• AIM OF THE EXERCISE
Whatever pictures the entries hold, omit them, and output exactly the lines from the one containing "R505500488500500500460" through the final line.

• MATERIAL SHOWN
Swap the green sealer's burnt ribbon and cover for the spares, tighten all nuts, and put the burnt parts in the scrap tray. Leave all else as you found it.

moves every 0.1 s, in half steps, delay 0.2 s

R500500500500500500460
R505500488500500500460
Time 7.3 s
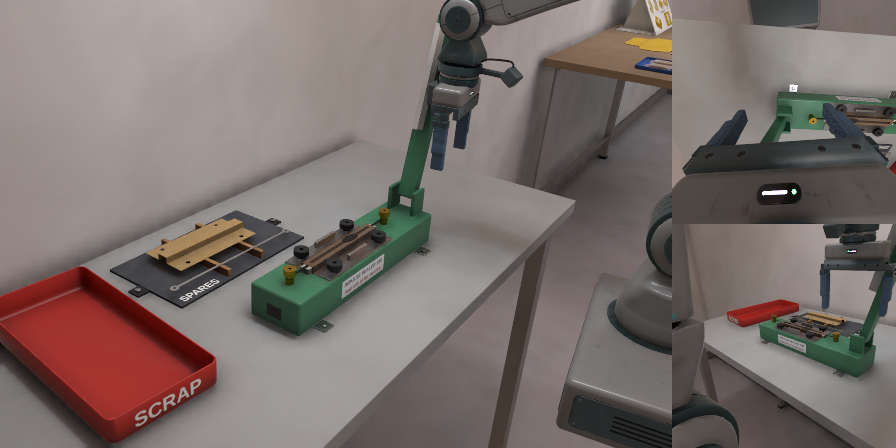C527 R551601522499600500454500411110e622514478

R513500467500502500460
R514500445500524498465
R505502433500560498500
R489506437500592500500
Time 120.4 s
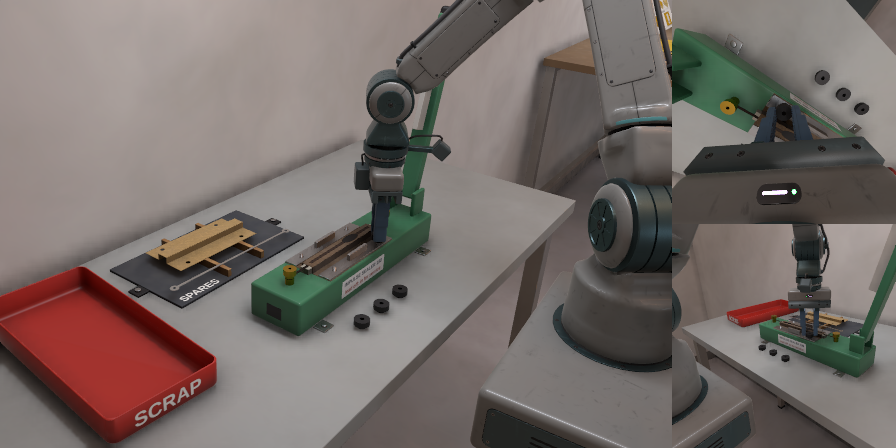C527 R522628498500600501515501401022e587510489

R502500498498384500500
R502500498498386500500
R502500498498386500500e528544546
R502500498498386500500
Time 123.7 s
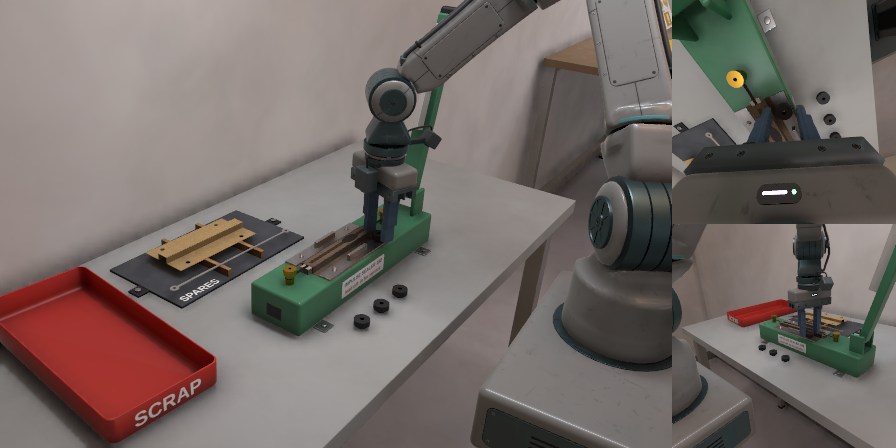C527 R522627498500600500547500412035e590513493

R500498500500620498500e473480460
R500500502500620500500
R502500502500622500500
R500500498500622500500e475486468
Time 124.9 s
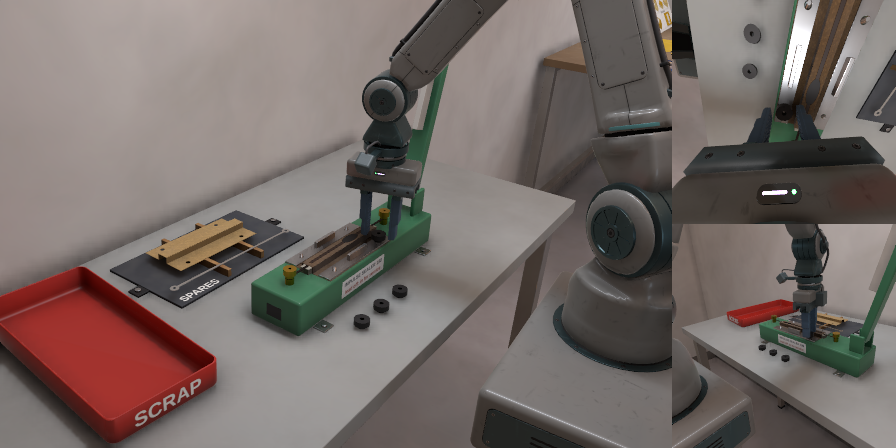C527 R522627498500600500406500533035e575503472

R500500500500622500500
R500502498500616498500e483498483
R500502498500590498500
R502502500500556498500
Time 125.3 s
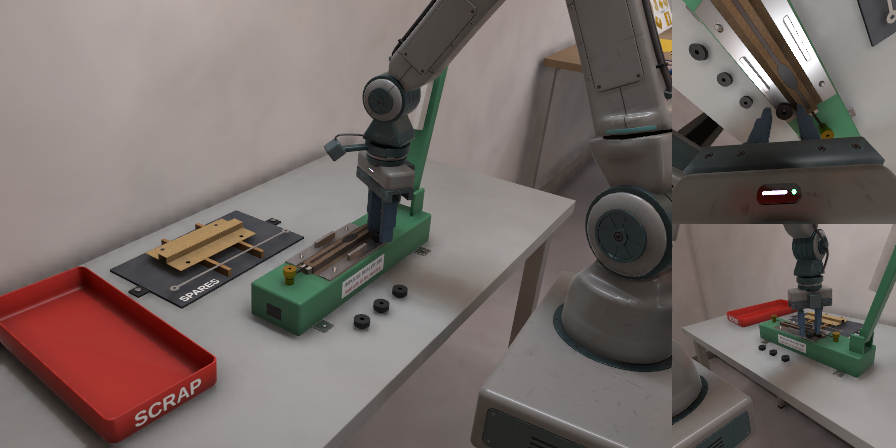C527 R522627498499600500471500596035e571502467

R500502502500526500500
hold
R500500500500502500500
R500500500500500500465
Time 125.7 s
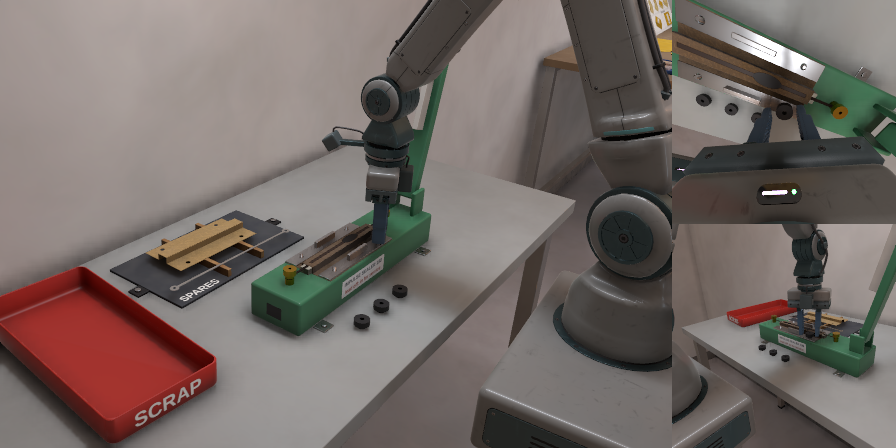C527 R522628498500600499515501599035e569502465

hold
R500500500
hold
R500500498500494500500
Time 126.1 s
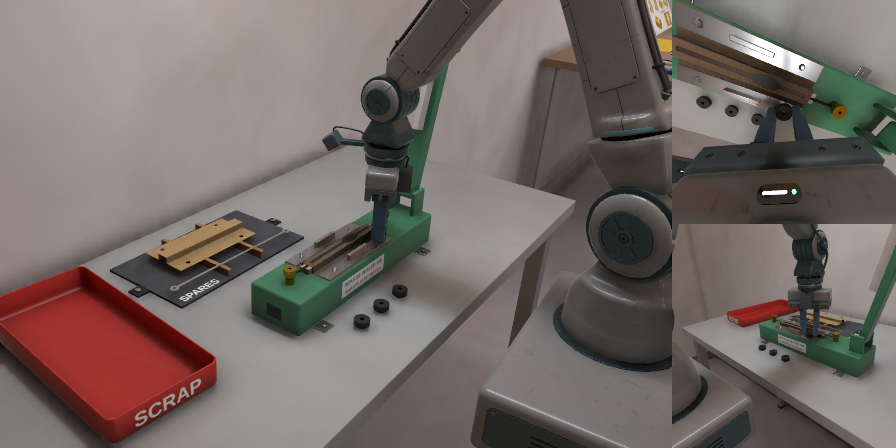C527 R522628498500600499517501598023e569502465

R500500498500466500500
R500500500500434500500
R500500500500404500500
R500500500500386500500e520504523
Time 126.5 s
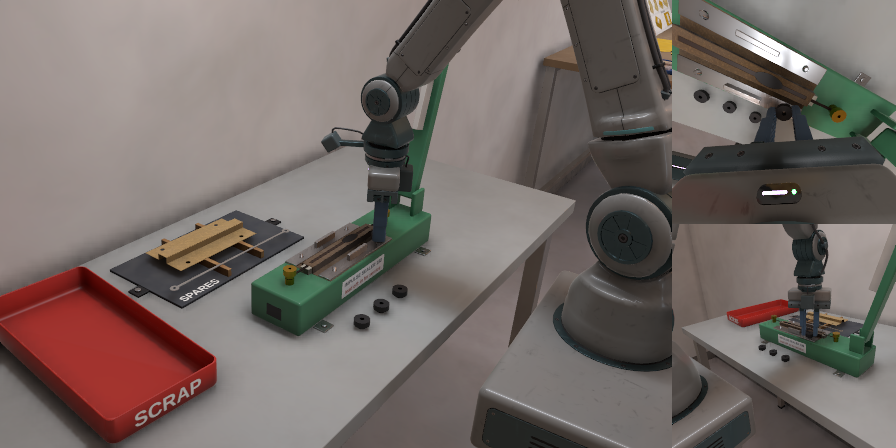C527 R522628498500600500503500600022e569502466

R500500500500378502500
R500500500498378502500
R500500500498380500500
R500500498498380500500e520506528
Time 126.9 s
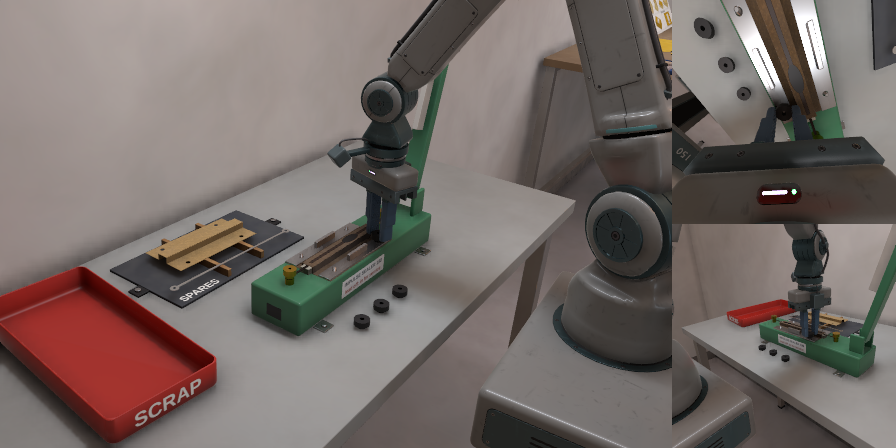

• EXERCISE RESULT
R505500488500500500460
Time 7.3 s
C527 R551601522499600500454500411110e622514478

R513500467500502500460
R514500445500524498465
R505502433500560498500
R489506437500592500500
Time 120.4 s
C527 R522628498500600501515501401022e587510489

R502500498498384500500
R502500498498386500500
R502500498498386500500e528544546
R502500498498386500500
Time 123.7 s
C527 R522627498500600500547500412035e590513493

R500498500500620498500e473480460
R500500502500620500500
R502500502500622500500
R500500498500622500500e475486468
Time 124.9 s
C527 R522627498500600500406500533035e575503472

R500500500500622500500
R500502498500616498500e483498483
R500502498500590498500
R502502500500556498500
Time 125.3 s
C527 R522627498499600500471500596035e571502467

R500502502500526500500
hold
R500500500500502500500
R500500500500500500465
Time 125.7 s
C527 R522628498500600499515501599035e569502465

hold
R500500500
hold
R500500498500494500500
Time 126.1 s
C527 R522628498500600499517501598023e569502465

R500500498500466500500
R500500500500434500500
R500500500500404500500
R500500500500386500500e520504523
Time 126.5 s
C527 R522628498500600500503500600022e569502466

R500500500500378502500
R500500500498378502500
R500500500498380500500
R500500498498380500500e520506528
Time 126.9 s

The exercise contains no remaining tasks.